4. The method of claim 3, wherein the apparatus is in the reproducing mode, and wherein, while the moving-image data is being reproduced, portions of the moving-image data are replayed or skipped in response to a command signal generated by a user during playback of the moving-image data.

5. The method of claim 1, further comprising:

storing, in the moving image file, audio data corresponding to the moving-image data in the moving image file.

6. The method of claim 3, wherein, when the apparatus in the reproducing mode, audio data corresponding to the moving-image data is reproduced.

7. The method of claim 1, wherein the frame data stored in the moving-image file is data of a file compressed according to a still-image compressing algorithm.

8. The method of claim 1, wherein the moving-image file comprises a file starter, head data, still-image frame data, and a file terminator.

9. The method of claim 8, wherein the moving image file further comprises audio data corresponding to the moving-image data.

10. The method of claim 1, further comprising:

determining the remaining capacity of the recording medium.

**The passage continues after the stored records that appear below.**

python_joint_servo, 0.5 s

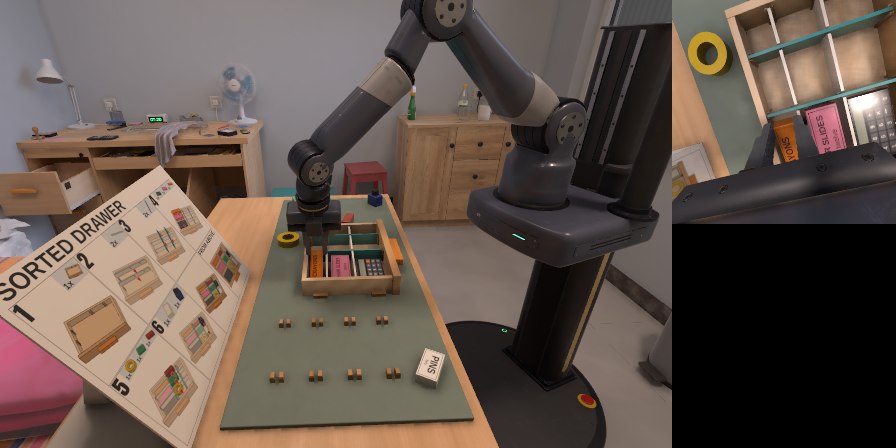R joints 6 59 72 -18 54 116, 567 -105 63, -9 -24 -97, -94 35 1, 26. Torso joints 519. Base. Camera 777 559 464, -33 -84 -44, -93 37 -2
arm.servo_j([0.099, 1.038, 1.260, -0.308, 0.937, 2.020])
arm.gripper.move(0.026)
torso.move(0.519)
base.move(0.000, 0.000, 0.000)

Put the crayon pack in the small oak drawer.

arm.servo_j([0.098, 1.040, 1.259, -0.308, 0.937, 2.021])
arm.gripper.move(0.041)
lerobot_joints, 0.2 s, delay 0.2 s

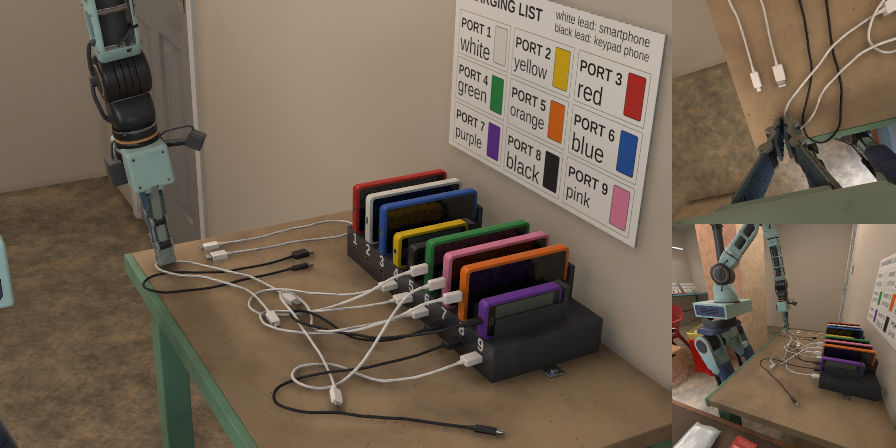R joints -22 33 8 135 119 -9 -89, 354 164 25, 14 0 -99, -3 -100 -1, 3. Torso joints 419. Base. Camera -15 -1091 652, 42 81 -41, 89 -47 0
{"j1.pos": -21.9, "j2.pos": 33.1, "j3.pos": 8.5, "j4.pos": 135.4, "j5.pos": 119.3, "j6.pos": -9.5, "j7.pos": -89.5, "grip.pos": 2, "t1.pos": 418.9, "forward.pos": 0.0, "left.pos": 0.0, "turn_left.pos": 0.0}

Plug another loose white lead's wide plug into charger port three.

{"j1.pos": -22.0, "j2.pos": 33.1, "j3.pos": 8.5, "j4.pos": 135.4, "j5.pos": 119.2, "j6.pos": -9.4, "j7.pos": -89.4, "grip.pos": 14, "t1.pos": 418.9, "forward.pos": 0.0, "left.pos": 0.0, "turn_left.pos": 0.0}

11. The method of claim 10, further comprising:

determining whether the remaining capacity of the recording medium is sufficient for recording.

12. A digital photographing apparatus comprising a digital signal processor, wherein the digital signal processor performs steps comprising:

when the apparatus is in the moving-image photographing mode, inputting moving-image data into the apparatus; creating a moving-image file in a storage medium; storing moving-image data in the moving-image file; and storing frame data of the moving-image data in the moving-image file as still-image data;

when the apparatus is in the reproducing mode, displaying a still image of the frame data stored in the moving-image file as a representative image of the moving-image file; and reproducing the moving-image data stored in the moving-image file.

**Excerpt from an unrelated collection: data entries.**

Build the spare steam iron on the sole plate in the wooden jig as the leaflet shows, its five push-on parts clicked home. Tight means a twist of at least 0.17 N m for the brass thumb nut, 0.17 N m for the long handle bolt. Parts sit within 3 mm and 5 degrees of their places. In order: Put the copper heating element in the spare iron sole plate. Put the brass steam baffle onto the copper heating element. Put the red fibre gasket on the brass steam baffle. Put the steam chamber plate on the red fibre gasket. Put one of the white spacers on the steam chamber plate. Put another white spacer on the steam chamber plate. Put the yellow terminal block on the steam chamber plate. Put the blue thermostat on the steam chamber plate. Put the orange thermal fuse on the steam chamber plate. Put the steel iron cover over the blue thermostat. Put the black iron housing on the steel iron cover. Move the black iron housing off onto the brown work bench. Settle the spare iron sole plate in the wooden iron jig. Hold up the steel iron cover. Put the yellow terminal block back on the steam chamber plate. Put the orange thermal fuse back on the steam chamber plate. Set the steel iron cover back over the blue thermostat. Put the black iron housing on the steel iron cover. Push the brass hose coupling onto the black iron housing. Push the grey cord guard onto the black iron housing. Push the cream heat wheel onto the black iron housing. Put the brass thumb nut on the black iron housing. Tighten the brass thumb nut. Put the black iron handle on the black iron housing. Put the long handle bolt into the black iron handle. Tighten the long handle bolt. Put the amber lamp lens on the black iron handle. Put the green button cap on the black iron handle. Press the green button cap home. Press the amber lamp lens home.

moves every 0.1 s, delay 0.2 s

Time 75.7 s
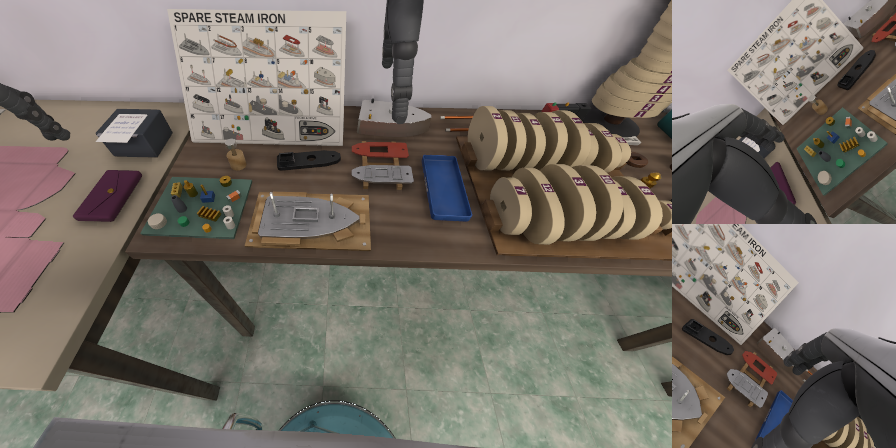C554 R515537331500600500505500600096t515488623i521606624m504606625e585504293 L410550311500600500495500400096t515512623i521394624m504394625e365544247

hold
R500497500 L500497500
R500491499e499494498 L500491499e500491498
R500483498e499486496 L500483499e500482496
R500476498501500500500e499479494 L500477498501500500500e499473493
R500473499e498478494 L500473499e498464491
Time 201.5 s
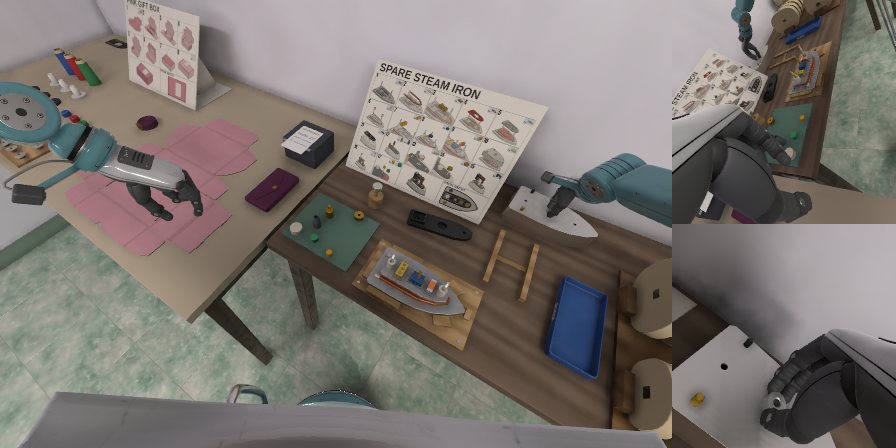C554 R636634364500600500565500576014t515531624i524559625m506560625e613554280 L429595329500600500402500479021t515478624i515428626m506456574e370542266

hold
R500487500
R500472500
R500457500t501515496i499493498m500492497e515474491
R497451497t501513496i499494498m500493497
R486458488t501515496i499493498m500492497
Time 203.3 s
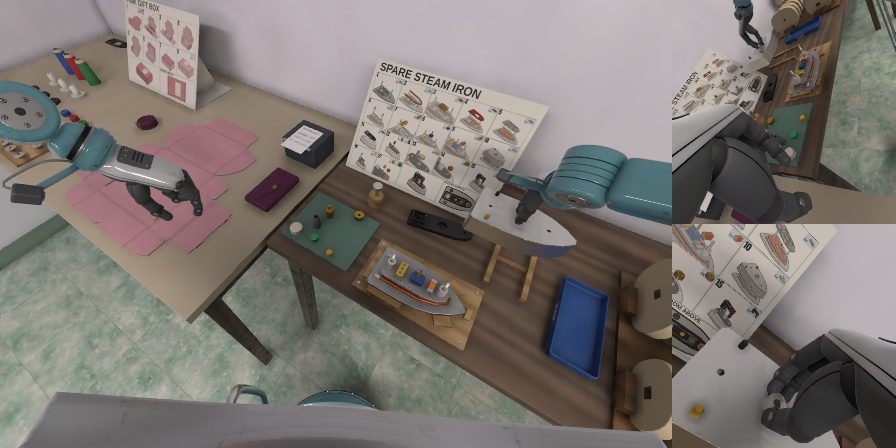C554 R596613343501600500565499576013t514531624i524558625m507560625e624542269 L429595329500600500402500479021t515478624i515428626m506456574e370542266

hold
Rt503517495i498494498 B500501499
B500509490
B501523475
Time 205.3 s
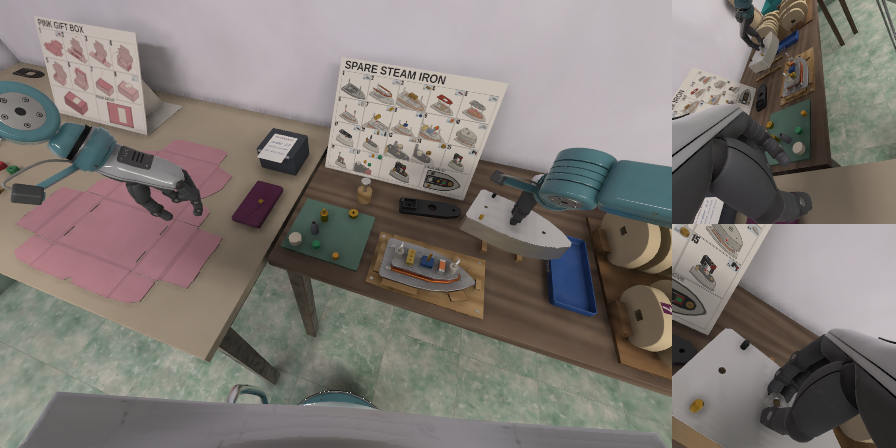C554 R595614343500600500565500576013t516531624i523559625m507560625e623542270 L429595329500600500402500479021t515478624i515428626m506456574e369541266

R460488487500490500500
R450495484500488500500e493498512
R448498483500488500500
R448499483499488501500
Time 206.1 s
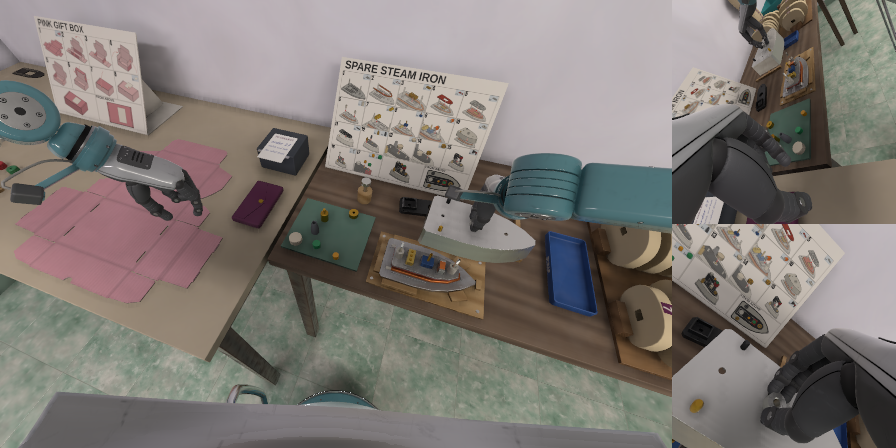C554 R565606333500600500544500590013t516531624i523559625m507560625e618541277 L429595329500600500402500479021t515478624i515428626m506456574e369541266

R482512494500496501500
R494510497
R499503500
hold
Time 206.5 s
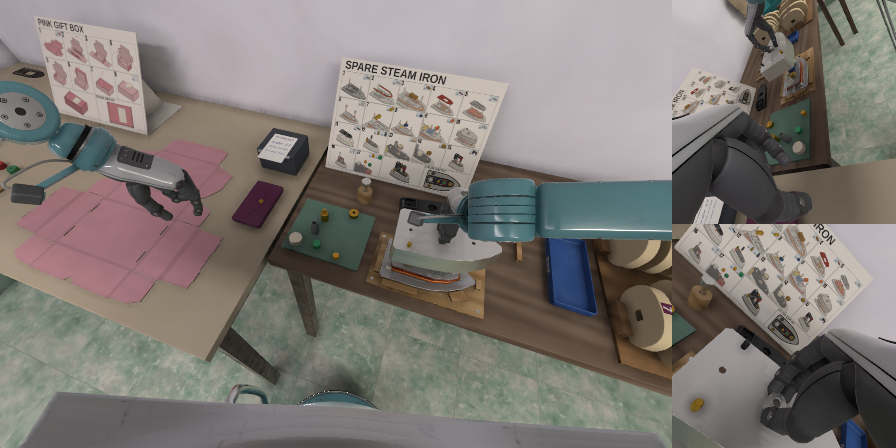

13. The digital photographing apparatus of claim 12, wherein the moving-image file comprises a file starter, head data, still-image frame data, and a file terminator.

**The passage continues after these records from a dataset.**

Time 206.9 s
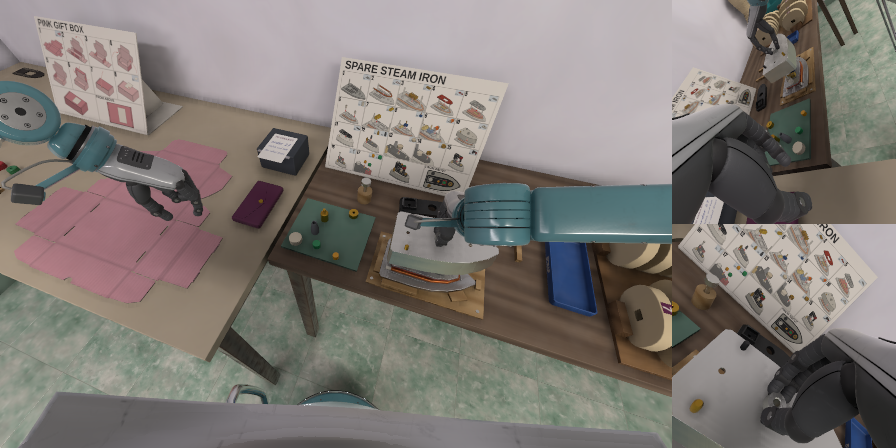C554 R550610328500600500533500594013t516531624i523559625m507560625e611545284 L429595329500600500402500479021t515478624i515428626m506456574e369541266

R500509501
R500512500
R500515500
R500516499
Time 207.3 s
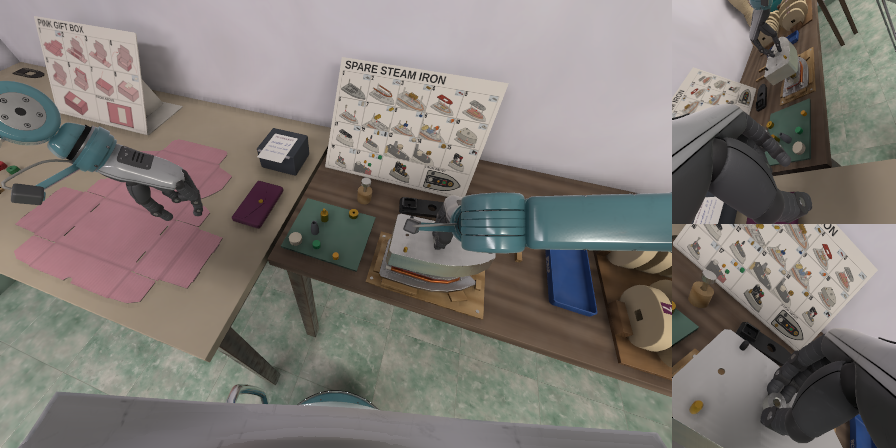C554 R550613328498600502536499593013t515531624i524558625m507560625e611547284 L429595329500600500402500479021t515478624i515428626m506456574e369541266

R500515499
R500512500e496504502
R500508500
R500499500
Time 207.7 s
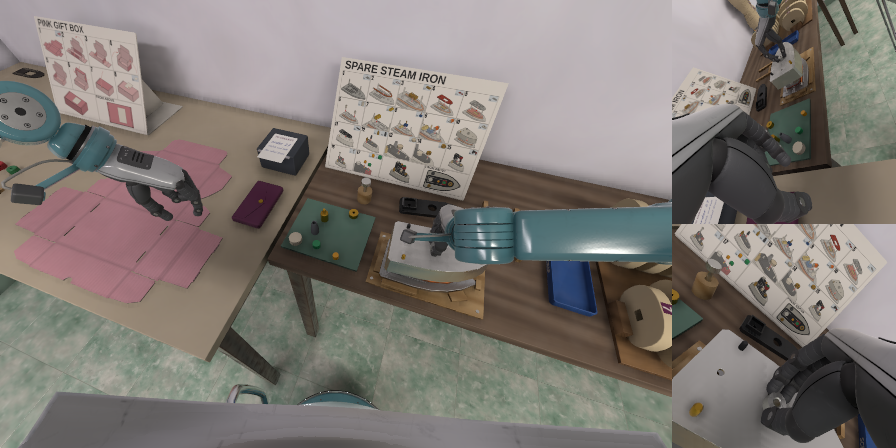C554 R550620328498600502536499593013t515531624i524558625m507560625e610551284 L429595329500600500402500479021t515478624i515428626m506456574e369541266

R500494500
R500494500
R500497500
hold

14. The digital photographing apparatus of claim 12, wherein the still-image frame data is initial frame data.

15. The digital photographing apparatus of claim 12, wherein the digital signal processor, while in the reproducing mode, performs further steps comprising reproducing the moving-image data in response to a reproduction command signal generated by a user.

16. The digital photographing apparatus of claim 15, wherein the apparatus is in the reproducing mode, and wherein, while the moving-image data is being reproduced, portions of the moving-image data are replayed or skipped in response to a command signal generated by a user during playback of the moving-image data.

17. A digital photographing apparatus comprising:

means for creating a moving-image file in a storage medium;

means for storing moving-image data in the moving-image file;

means for storing frame data of the moving-image data in the moving-image file as still-image data;

means for displaying a still image of the frame data stored in the moving-image file as a representative image of the moving-image file; and

means for reproducing the moving-image data stored in the moving-image file means for inputting and processing light.

18. The digital photographing apparatus of claim 17, wherein the creating means comprises means for defining a file starter, head data, still-image frame data, and a file terminator.

19. The digital photographing apparatus of claim 17, further comprising means for reproducing the moving-image data in response to a reproduction command signal generated by a user.

20. The digital photographing apparatus of claim 17, further comprising means for replaying or skipping portions of the moving-image data in response to a command signal generated by a user during playback of the moving-image data.